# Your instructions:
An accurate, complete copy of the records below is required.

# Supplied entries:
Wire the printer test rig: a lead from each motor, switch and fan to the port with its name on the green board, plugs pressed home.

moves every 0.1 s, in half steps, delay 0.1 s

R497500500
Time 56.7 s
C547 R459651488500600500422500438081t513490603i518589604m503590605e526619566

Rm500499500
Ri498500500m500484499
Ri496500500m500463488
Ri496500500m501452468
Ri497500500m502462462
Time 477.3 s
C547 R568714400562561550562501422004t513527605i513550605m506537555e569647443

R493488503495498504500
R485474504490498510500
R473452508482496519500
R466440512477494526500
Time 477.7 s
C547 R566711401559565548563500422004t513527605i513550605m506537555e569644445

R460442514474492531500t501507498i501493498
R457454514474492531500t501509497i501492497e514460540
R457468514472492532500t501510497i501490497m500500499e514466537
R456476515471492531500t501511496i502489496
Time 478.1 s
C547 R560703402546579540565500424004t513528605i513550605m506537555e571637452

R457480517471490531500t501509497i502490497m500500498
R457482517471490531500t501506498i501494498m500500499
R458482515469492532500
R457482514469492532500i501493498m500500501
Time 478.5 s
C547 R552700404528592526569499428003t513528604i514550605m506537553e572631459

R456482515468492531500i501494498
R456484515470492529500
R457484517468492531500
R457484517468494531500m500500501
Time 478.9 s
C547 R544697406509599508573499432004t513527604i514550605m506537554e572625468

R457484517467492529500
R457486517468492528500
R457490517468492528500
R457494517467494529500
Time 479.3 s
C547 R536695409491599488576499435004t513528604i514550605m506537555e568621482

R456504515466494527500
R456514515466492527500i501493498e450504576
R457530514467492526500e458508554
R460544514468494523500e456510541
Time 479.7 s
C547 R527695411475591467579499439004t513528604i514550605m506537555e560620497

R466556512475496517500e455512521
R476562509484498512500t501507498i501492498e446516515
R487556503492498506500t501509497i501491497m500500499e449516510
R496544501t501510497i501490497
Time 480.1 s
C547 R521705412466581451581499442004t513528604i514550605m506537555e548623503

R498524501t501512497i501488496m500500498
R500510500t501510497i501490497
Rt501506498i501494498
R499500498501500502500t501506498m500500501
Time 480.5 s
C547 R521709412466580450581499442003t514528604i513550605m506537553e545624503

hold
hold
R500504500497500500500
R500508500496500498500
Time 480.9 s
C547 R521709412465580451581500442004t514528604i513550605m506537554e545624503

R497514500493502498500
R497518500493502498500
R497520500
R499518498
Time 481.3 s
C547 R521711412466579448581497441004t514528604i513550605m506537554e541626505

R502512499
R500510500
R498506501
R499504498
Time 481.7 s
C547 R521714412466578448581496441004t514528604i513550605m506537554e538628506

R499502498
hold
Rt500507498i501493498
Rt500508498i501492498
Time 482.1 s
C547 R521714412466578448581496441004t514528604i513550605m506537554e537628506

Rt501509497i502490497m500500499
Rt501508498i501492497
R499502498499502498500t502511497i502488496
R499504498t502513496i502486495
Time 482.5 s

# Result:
Wire the printer test rig: a lead from each motor, switch and fan to the port with its name on the green board, plugs pressed home.

moves every 0.1 s, in half steps, delay 0.1 s

R497500500
Time 56.7 s
C547 R459651488500600500422500438081t513490603i518589604m503590605e526619566

Rm500499500
Ri498500500m500484499
Ri496500500m500463488
Ri496500500m501452468
Ri497500500m502462462
Time 477.3 s
C547 R568714400562561550562501422004t513527605i513550605m506537555e569647443

R493488503495498504500
R485474504490498510500
R473452508482496519500
R466440512477494526500
Time 477.7 s
C547 R566711401559565548563500422004t513527605i513550605m506537555e569644445

R460442514474492531500t501507498i501493498
R457454514474492531500t501509497i501492497e514460540
R457468514472492532500t501510497i501490497m500500499e514466537
R456476515471492531500t501511496i502489496
Time 478.1 s
C547 R560703402546579540565500424004t513528605i513550605m506537555e571637452

R457480517471490531500t501509497i502490497m500500498
R457482517471490531500t501506498i501494498m500500499
R458482515469492532500
R457482514469492532500i501493498m500500501
Time 478.5 s
C547 R552700404528592526569499428003t513528604i514550605m506537553e572631459

R456482515468492531500i501494498
R456484515470492529500
R457484517468492531500
R457484517468494531500m500500501
Time 478.9 s
C547 R544697406509599508573499432004t513527604i514550605m506537554e572625468

R457484517467492529500
R457486517468492528500
R457490517468492528500
R457494517467494529500
Time 479.3 s
C547 R536695409491599488576499435004t513528604i514550605m506537555e568621482

R456504515466494527500
R456514515466492527500i501493498e450504576
R457530514467492526500e458508554
R460544514468494523500e456510541
Time 479.7 s
C547 R527695411475591467579499439004t513528604i514550605m506537555e560620497

R466556512475496517500e455512521
R476562509484498512500t501507498i501492498e446516515
R487556503492498506500t501509497i501491497m500500499e449516510
R496544501t501510497i501490497
Time 480.1 s
C547 R521705412466581451581499442004t513528604i514550605m506537555e548623503

R498524501t501512497i501488496m500500498
R500510500t501510497i501490497
Rt501506498i501494498
R499500498501500502500t501506498m500500501
Time 480.5 s
C547 R521709412466580450581499442003t514528604i513550605m506537553e545624503

hold
hold
R500504500497500500500
R500508500496500498500
Time 480.9 s
C547 R521709412465580451581500442004t514528604i513550605m506537554e545624503

R497514500493502498500
R497518500493502498500
R497520500
R499518498
Time 481.3 s
C547 R521711412466579448581497441004t514528604i513550605m506537554e541626505

R502512499
R500510500
R498506501
R499504498
Time 481.7 s
C547 R521714412466578448581496441004t514528604i513550605m506537554e538628506

R499502498
hold
Rt500507498i501493498
Rt500508498i501492498
Time 482.1 s
C547 R521714412466578448581496441004t514528604i513550605m506537554e537628506

Rt501509497i502490497m500500499
Rt501508498i501492497
R499502498499502498500t502511497i502488496
R499504498t502513496i502486495
Time 482.5 s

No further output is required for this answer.